И постарался, как он просил, выбросить его из головы. Так или иначе, помимо этого повествования, отныне для меня запретного, мне нечего было ждать от моих героев. Два письма, посланных Полине на адрес Оксфордского университета, вернулись. Адресат неизвестен. Надо полагать, она отказалась от своей мечты, сломленная осуждением Максима. И наверное, последовала за ним на остров Ре, а он в конце концов согласился на супружеские отношения в комнате для свиданий. Отсюда, по всей вероятности, и множественное число: забудь нас.
А вот от мадам Вуазен я получил весточку, она приглашала меня на закрытие своего магазина. «Мой сын открывает на его месте парикмахерский салон, — написала она на клочке картона. — На дружескую память об уходящем мире».
Я не ответил ей. У меня не было больше ни издателя, ни идей, ни замыслов, и не оставалось ничего другого, как зарабатывать на хлеб насущный, полный рабочий день настилая ковровые покрытия. Я должен был заставить себя забыть эту историю. Перевернуть страницу, поставить крест на несбыточных грезах о литературе и дружбе-страсти. Проститься с надеждой вновь встретить однажды Полину.

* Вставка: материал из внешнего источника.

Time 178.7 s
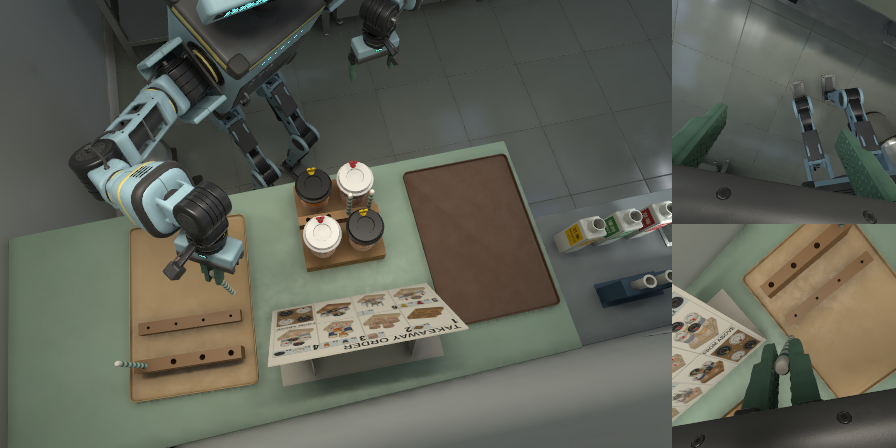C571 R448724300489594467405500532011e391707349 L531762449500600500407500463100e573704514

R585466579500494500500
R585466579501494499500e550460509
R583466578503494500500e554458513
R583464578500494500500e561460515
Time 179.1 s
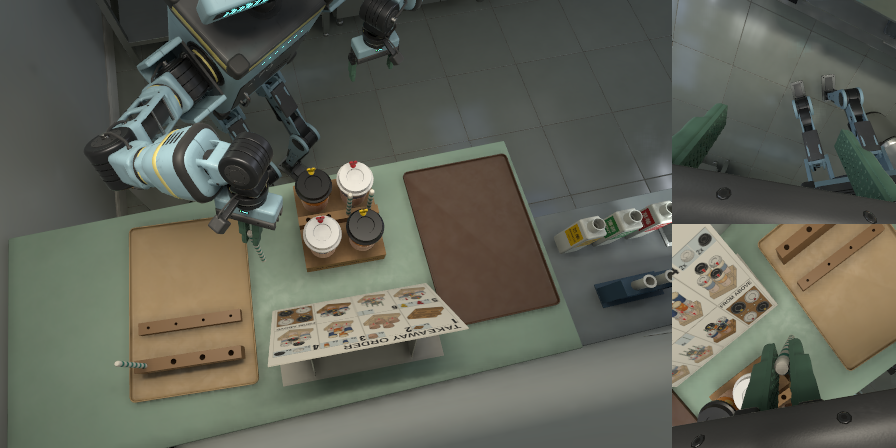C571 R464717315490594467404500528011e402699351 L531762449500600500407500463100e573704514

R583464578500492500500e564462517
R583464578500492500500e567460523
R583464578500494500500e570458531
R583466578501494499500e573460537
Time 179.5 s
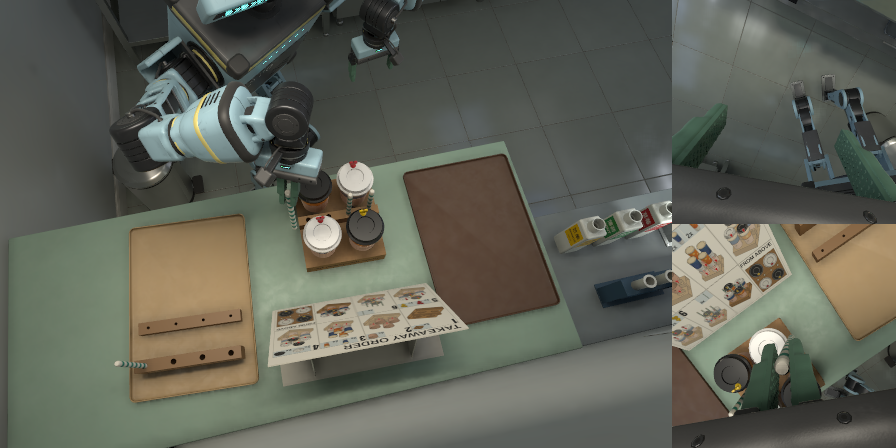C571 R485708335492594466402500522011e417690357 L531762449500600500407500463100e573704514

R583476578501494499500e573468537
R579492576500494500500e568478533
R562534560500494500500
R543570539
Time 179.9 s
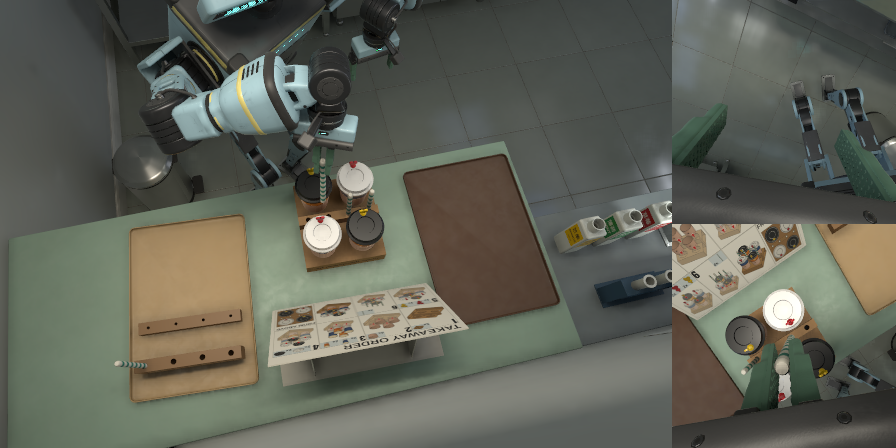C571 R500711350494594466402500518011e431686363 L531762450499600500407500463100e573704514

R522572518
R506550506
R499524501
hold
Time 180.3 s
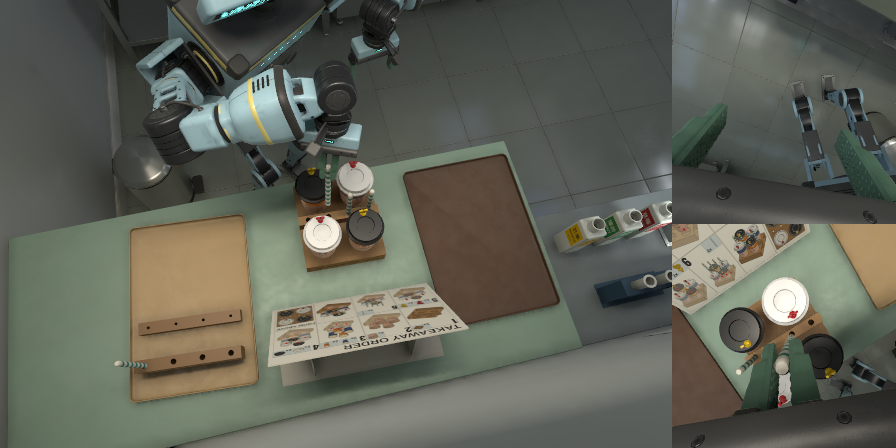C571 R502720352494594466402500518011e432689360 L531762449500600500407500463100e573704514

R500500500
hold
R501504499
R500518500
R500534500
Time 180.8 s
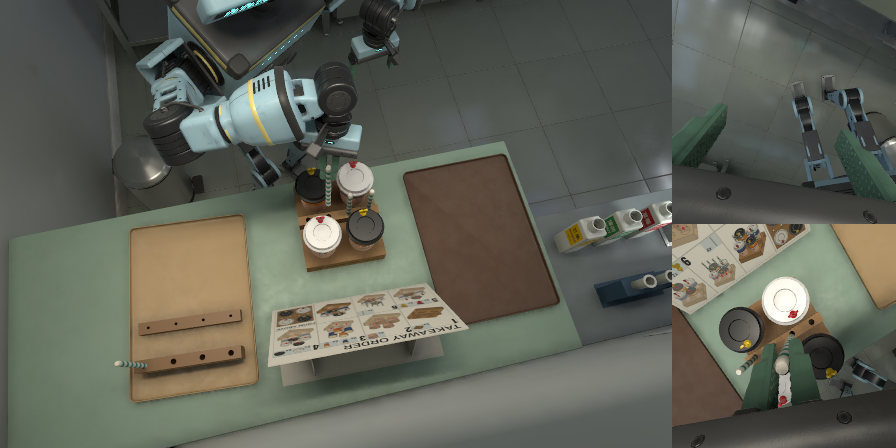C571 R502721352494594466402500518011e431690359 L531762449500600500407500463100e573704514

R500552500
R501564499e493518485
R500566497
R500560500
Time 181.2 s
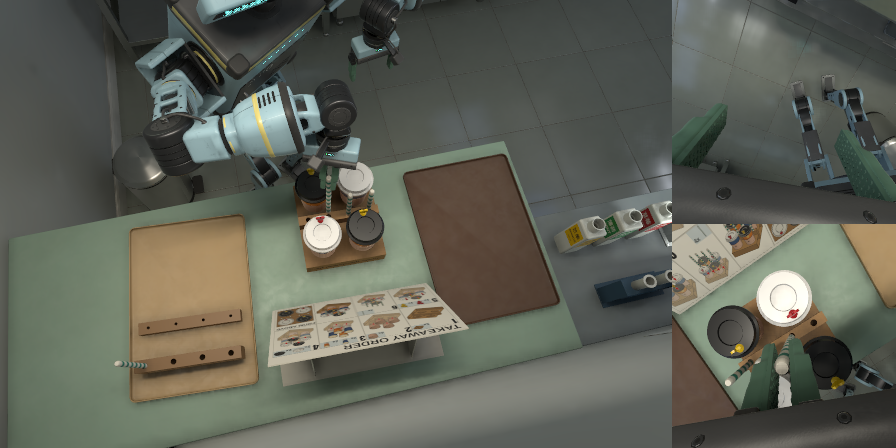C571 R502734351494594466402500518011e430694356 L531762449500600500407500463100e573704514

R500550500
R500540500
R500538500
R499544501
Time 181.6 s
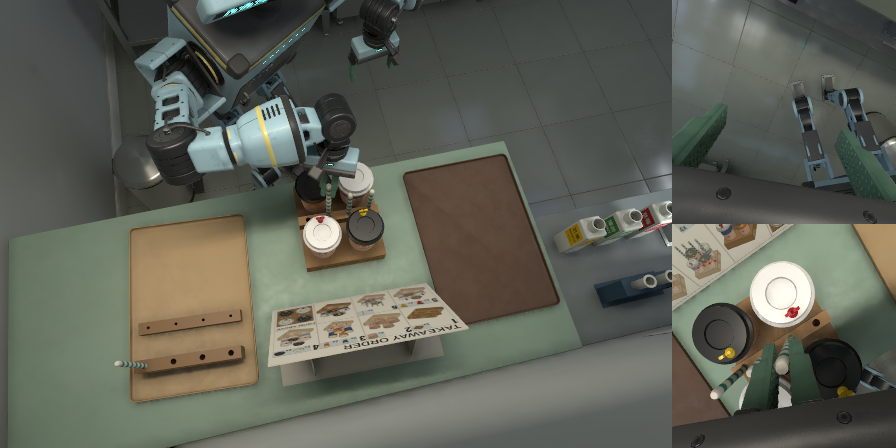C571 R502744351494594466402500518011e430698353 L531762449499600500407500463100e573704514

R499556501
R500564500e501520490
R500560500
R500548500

* * *Я уже год жил в комнате для прислуги на улице Коленкур, которую сдавал мне за смехотворную цену один из наших давних монмартрских клиентов, учитель словесности на пенсии, которому было лестно, что его палас чистит автор издательства «Портанс». Чтобы угодить ему, я пришел подписывать — за неимением новинок — мою «Энергию земляного червя» на стенде «Писатели Монмартра» в это воскресенье, 15 октября, в праздник сбора винограда[14].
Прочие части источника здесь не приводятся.